In order to redistribute the number of bikes, spatiotemporal analysis method is widely used in prediction algorithm. It is help to analyze a strategic design model for BSS. According to temporal and spatial factors, Yang and Hu 15 proposed a spatiotemporal bicycle mobility model. The temporal and geographic mobility patterns are applied to demand prediction. 16 Based on spatiotemporal analysis, Froehlich et al. 17 proposed clustering technique in Barcelona’s BSSs.
From the viewpoint of bike-sharing operators, demand prediction is a critical performance indicator. We can predict the number of rental bikes according to cluster algorithm. Ciancia et al. 2 propose station occupancy predictor. This is a data mining framework to predict the occupancy levels of the stations by Bayesian and associative classifiers. Based on station usage, long-term stability, and short-term volatility, Yao et al. 18 proposed three-step demand estimation model. However, tensor factorization is widely used in routing prediction of BSS. YX Li et al. 19 proposed a hierarchical prediction model by tensor factorization to extract latent user activity patterns. Based on clustering algorithm to forecast bikes’ and docks’ availability for each station, 20 Gaussian mixture model (GMM)21,22 and PMM 23 are common prediction schemes. LB Chen et al. 24 proposed dynamic cluster-based framework for demand prediction.

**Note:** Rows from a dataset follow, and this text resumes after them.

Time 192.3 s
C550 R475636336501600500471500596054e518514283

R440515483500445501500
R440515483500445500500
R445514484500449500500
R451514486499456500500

Optimization of resource allocation is necessary to improve system performance (e.g. bike usage patterns and rebalancing problem). Based on BSS optimization configuration, Ling et al. 25 developed a novel deep reinforcement learning algorithm called hierarchical reinforcement pricing (HRP) for optimized rebalance problem in BSS. Based on optimal facility allocation and pool sizing for BSSs,26–28 Guoming and Lukasz 29 propose two bikeshare pool sizing techniques which guarantee bike availability with high probability. Based on resource of bike-sharing optimization, similar problems are single vehicle one commodity capacitated pickup and delivery problem (SVOCPDP), 30 one commodity pickup and delivery traveling salesman problem (1PDTSP), 31 Swapping Problem, 32 and split delivery problem. 33 These optimization algorithms above mentioned aim to find a minimum cost route for users to renting and returning bicycles. Mostly, split delivery problem and branch-and-cut algorithm are solved through a tabu search algorithm. 33 The SVOCPDP gathers aspects from both the Swapping Problem 32 and the 1PDTSP. 31 The objective of optimization is to find the costless function by heuristics algorithm. In the literature, artificial immune systems support vector machine (AIS-SVM), 34 artificial neural network (ANN)-SVM, 35 and particle swarm optimization methods have been widely applied in optimization and classification problems.

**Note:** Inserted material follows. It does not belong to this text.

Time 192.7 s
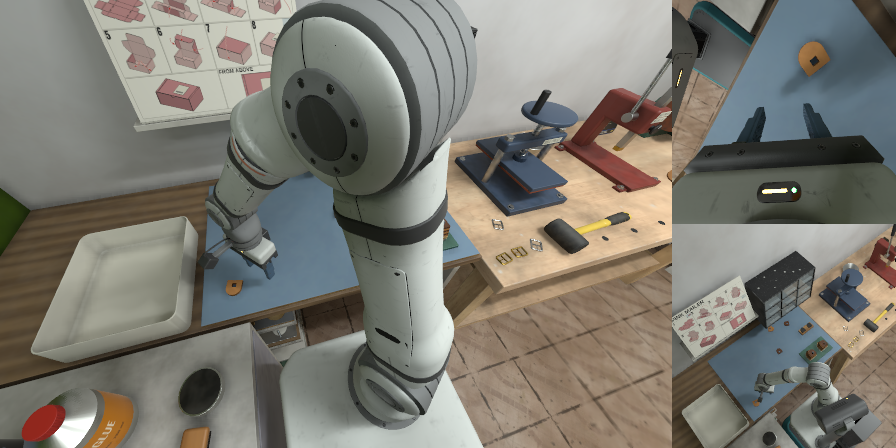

Currently, some papers adopt Monte Carlo simulation to predict the demand of cluster. 29 Simulation results are different from real results. In our review of the related literature, there is little research available regarding modeling and predicting user behaviors in dockless systems. 2 In this paper, we focus on predicting imbalance stage and optimized parameter in dockless BSSs. Based on the real-world bike-sharing data set from Beijing city, we combined Geohash coding and queuing theory approaches to improve the SVM and to optimize the parameters of the EM algorithm to adjust the weight value in PMM.
Contribution and paper organization
As is evident from the review, there is abundant research regarding BSSs. To tackle our problem, we carefully design solutions to overcome the above drawbacks of literature. Based on geographic-grid clustering, we proposed AGC approach preprocessing check-in/out from parking data set. Starting from parking anywhere and mobility point, we research on improved SVM (ISVM) classification and optimized EM parameter in queuing models.
Our main contributions are as follows:
For bike flow pattern parking-anywhere problem, we formally define the state of over-demand, over-supply, and self-balance by processing coordinate data, transition state modeling by queuing theory.
For demand prediction, we improved bi-classification algorithm to solve three-stage classification problem. Based on Markov state prediction (MSP), we propose AGC-SVM cope with dynamic demand.
For rebalance systems, we proposed PMM-EM model by PMM-EM algorithm.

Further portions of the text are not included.